By Corey Drake, posted May 8, 2017 —

In the previous two posts on this blog, authors have written about the importance of the context of word problems—focusing specifically on the use of food as a context and representations of gender in word problems. In this post, I shift the discussion to a focus on the mathematics of word problems and, specifically, the numbers used in word problems.

Too often, we as teachers take the numbers in a word problem for granted and think that one number choice will work just as well as another. But researchers and practitioners alike (e.g, Carpenter et al. 2014; Land 2017; Land et al. 2014) have found that is not the case—number choice matters for both the accessibility and productivity of problems. Additionally, number choice can be used to meet specific learning goals, differentiate instruction, and build relational thinking (Land 2017) in each and every learner.

Below are four considerations for you to keep in mind when you are choosing numbers for a word problem.

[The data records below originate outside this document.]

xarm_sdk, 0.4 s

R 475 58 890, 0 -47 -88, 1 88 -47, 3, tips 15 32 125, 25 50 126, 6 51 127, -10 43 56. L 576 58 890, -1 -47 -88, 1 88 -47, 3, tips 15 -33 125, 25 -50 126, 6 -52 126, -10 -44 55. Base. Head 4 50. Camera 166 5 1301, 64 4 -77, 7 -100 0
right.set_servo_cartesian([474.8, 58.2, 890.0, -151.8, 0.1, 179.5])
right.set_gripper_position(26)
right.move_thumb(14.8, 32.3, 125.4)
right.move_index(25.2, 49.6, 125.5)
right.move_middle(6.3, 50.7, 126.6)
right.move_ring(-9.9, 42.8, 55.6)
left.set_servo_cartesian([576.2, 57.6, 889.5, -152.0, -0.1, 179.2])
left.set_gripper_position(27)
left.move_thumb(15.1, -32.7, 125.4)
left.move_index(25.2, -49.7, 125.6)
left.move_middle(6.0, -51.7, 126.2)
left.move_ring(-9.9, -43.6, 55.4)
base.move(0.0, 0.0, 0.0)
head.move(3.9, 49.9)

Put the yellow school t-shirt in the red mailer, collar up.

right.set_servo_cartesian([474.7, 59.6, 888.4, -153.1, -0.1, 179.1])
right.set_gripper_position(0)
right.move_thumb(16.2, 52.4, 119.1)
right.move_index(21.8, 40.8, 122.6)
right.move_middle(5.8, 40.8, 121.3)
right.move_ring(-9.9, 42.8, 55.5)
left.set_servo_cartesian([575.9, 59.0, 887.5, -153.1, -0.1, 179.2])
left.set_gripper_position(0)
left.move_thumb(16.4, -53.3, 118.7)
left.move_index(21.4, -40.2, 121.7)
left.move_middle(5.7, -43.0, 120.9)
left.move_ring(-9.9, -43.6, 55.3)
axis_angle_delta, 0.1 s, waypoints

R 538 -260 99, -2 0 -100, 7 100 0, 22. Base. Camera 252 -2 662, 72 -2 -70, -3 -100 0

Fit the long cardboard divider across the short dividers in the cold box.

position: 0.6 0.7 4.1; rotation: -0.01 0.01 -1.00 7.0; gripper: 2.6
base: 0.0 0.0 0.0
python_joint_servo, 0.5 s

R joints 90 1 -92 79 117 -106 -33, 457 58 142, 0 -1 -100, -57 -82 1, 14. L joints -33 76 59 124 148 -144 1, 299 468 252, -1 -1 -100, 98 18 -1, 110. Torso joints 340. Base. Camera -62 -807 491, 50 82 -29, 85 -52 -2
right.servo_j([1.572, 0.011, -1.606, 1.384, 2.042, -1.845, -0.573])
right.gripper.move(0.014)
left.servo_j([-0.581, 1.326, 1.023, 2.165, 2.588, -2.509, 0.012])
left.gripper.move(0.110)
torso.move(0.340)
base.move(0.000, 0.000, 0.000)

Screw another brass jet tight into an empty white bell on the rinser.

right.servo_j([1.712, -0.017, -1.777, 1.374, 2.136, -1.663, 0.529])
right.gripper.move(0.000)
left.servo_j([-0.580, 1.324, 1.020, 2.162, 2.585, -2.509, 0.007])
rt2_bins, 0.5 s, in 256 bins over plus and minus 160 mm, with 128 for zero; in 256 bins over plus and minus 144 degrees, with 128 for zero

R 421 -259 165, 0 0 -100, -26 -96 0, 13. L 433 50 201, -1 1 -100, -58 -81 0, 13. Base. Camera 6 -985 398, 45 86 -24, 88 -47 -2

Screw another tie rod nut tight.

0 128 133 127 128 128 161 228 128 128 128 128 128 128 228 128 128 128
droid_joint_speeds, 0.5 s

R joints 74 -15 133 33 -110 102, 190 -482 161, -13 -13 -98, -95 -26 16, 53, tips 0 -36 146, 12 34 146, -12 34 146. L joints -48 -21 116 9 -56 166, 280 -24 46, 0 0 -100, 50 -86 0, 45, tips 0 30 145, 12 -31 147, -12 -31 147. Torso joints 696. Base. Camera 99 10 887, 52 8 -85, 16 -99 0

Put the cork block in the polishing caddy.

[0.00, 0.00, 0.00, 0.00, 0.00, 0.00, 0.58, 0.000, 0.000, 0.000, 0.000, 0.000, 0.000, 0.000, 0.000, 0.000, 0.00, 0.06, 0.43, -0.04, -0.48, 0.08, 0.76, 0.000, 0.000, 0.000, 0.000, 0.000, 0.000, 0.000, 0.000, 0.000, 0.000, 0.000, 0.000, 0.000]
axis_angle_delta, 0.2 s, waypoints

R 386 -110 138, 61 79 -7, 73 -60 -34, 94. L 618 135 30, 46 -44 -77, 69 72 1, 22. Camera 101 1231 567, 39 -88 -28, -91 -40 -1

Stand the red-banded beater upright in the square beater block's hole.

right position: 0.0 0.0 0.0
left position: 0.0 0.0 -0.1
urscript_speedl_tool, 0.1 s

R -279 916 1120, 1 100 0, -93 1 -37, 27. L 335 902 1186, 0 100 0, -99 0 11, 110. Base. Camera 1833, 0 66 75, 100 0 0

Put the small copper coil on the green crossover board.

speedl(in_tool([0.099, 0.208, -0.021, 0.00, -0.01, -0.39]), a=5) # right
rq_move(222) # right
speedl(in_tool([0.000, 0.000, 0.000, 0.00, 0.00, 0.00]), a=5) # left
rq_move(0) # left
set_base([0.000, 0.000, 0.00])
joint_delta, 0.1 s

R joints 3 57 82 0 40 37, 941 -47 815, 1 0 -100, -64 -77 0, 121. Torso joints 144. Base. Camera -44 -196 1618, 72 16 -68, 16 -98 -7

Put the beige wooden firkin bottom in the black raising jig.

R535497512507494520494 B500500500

• Consider the numbers in relation to your students. Often, we start with a problem from a textbook or other resource. Instead, we need to start with our students and their mathematical understandings. Then, look at the numbers in the problem: Are they the right ones to support “productive struggle” and engagement with the mathematical ideas for your students? Or are they too small, too large or complex, or the wrong kinds of numbers (e.g., decade numbers [10, 20, 30, . . . ] vs. non-decade numbers [17, 24, 32 . . . ]) to meet your students’ needs? Can all students access the mathematics of the problem through the given numbers?
• Consider the numbers in relation to your learning goals and standards. Different number choices provide opportunities for students to work on different mathematics, even within the same word problem context and problem type. Think about the numbers that will support—even prompt—students to work on the strategy and concept with which you want them to engage. Land and her colleagues (2014) provide many examples of number choice combinations and progressions that work well for different Common Core State Standards for Mathematics (CCSSM) (CCSSI 2010).
• Consider the numbers in relation to each other. Many word problem types involve two given numbers; students are required to find the third using various operations and properties. Consider adapting one number or the other (or both) so that the relationship between the numbers supports students in learning about patterns in our number system and ways in which patterns and properties of numbers can be used to solve problems. For example, if you want students to try using a compensation strategy for addition, using 39 and 42 is likely to yield better results than 36 and 43. Questions to consider here include whether both numbers are close to decade numbers, whether they have some of the same factors, whether they are close to each other or far apart, and whether they are each close to the same landmark number. Consider also if and how the numbers are progressing within the day or across a week or a unit (Land et al. 2014).
• Consider the numbers in relation to the context. Finally, as this blog is part of a series focused on both the content and context of word problems to promote problem solving, consider the numbers of a given problem in relation to the problem’s context. Are the numbers reasonable in the given context? Are they the kinds of numbers that might be experienced in this context outside the mathematics classroom (i.e., in the “real world”)? Or do the numbers require students to suspend their out-of-school funds of knowledge because they are not numbers that would typically be found in the given context? Although matching contexts and numbers in ways that match students’ experiences may not always be possible, if the contexts are intended to connect to students’ lives, then connecting the numbers is important as well.

As I often tell the teacher candidates with whom I work, there is no single right or perfect number choice for a given problem. And, as Land and her colleagues note, the best way to learn about how number choices work is to “try different numbers and see what happens,” (2014, p. 8). Many resources are available to help you do that, including those cited here. The more purposeful you can be in your choices of numbers and contexts, the more you will be able to facilitate productive engagement with mathematics for all your students.

References

Carpenter, Thomas P., Elizabeth Fennema, Megan Loef Franke, Linda Levi, and Susan B. Empson. 2014. Children’s Mathematics: Cognitively Guided Instruction. 2nd Ed. Portsmouth, NH: Heinemann.

Common Core State Standards Initiative (CCSSI). 2010. Common Core State Standards for Mathematics (CCSSM). Washington, DC: National Governors Association Center for Best Practices and the Council of Chief State School Officers. http://www.corestandards.org/wp-content/uploads/Math_Standards.pdf

Land, Tonia J. 2017. “Teacher Attention to Number Choice in Problem Posing.” Journal of Mathematical Behavior 45 (March): 35–46. doi:10.1016/j.jmathb.2016.12.001

Land, Tonia J., Corey Drake, Molly Sweeney, Natalie Franke, and Jennifer M. Johnson. 2014. Transforming the Task with Number Choice, Grades K–3. Reston, VA: National Council of Teachers of Mathematics.

Corey Drake is an associate professor of teacher education and Director of Teacher Preparation at Michigan State University. She teaches elementary school mathematics methods courses, and her research interests include teachers learning from and about curriculum materials as well as the roles of policy, curriculum, and teacher preparation in supporting teachers’ capacity to teach diverse groups of students.